I just can't figure out how to plug this into copyright law. It feels like a new thing.

▲

quectophoton 7 months ago | parent [-]

Also, Google Translate, when used to translate web pages:

> does not pay authors

Check.

> it spits out literal copies of the content it scraped

Check.

> attempts to derive a new thing from the knowledge it obtains.

Check.

* Is interactive: Check.

* Can output text that sounds syntactically and grammatically correct, but a human can instantly say "that doesn't look right": Check.

* Changing one word in a sentence affects words in a completely different sentence, because that changed the context: Check.

▲

mikae1 7 months ago | parent [-]

Scraping with the intent to capitalize: no check.

▲

quectophoton 7 months ago | parent [-]

Even ignoring the fact that programmatic access to translation seems to require payment, or that its parent company is doing the scraping (similar to how one would use CommonCrawl instead of doing the scraping themselves), I am actually in favor of taking in to account the intent behind it.

"Give and take", "equal exchange", however people want to put it. I don't mind if someone uses publicly-accessible content and ignores its copyright to make another thing, as long as their result is publicly-accessible and they're prepared to have their copyright ignored in return. If you not only use the result of someone else, but also their process, then be prepared to have your process publicly-accessible too, with its copyright ignored. And so on.

That's why I don't mind "unofficial" translations or subtitles (both copyright violations as soon as they are distributed) appearing on multiple sites. That's why I respect open-source licenses of projects that respect them. That's why I pay for some open-source software even if I don't have to. That's why I give credit to artists even when I use an image that I didn't make myself as profile picture (either from the internet or because I paid for it).

That's also why I don't mind anyone ignoring my copyright as long as it's on "equal" terms ("if you vendor my code and pass it off as yours, that's tacit approval for someone else doing the same thing to you" kind of thing ("someone else" because, at least for code, it won't be me)).

I only gave very specific examples, but I hope I was able to explain what I mean.

The thing that I don't like, is the highly asymmetrical situation we're in with generative AI: because the result (the trained model) is not publicly accessible like a significant part of the content it was trained on; they only release a very limited interface to it.
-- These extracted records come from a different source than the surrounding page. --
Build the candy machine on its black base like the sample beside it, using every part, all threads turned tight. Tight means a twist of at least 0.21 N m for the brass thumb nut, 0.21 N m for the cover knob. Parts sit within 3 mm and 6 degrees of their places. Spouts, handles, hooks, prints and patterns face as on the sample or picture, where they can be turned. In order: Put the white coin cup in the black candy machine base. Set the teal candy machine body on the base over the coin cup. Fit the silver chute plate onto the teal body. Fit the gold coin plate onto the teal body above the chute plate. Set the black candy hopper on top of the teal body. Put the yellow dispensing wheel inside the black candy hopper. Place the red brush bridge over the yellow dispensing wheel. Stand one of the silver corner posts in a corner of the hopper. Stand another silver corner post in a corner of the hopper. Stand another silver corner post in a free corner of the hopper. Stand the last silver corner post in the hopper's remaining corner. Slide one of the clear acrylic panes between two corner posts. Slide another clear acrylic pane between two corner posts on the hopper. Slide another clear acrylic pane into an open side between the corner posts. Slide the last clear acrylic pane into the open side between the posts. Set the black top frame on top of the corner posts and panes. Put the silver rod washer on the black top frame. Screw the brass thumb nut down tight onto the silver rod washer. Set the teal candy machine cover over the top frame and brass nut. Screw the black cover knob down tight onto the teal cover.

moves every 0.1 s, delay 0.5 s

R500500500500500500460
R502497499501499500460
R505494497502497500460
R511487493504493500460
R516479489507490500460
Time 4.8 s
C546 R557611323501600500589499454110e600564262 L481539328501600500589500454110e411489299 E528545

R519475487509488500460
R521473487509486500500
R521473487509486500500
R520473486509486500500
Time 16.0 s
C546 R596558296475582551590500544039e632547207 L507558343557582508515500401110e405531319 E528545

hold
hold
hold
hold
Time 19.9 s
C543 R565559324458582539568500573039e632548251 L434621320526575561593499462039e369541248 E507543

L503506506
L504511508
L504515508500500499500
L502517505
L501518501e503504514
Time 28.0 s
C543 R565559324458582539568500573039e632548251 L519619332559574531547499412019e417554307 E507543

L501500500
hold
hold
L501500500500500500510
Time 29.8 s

	▲	kyledrake 6 months ago \| parent [-]
		> Even ignoring the fact that programmatic access to translation seems to require payment, or that its parent company is doing the scraping (similar to how one would use CommonCrawl instead of doing the scraping themselves), I am actually in favor of taking in to account the intent behind it. Does intent matter for the purposes of interpreting the laws here? I'm not criticizing your point, I'm genuinely curious if that matters (outside the context of fair use). I can certainly think of valid use cases that would not be considered fair use. > The thing that I don't like, is the highly asymmetrical situation we're in with generative AI: because the result (the trained model) is not publicly accessible like a significant part of the content it was trained on; they only release a very limited interface to it. I'm not sure that I agree with this one, given that most serious LLMs are free or very low cost to use, and in llama and phi-3's case pretty much just given away. Not a small gesture given the substantial expenses required to provide free access to some of these models.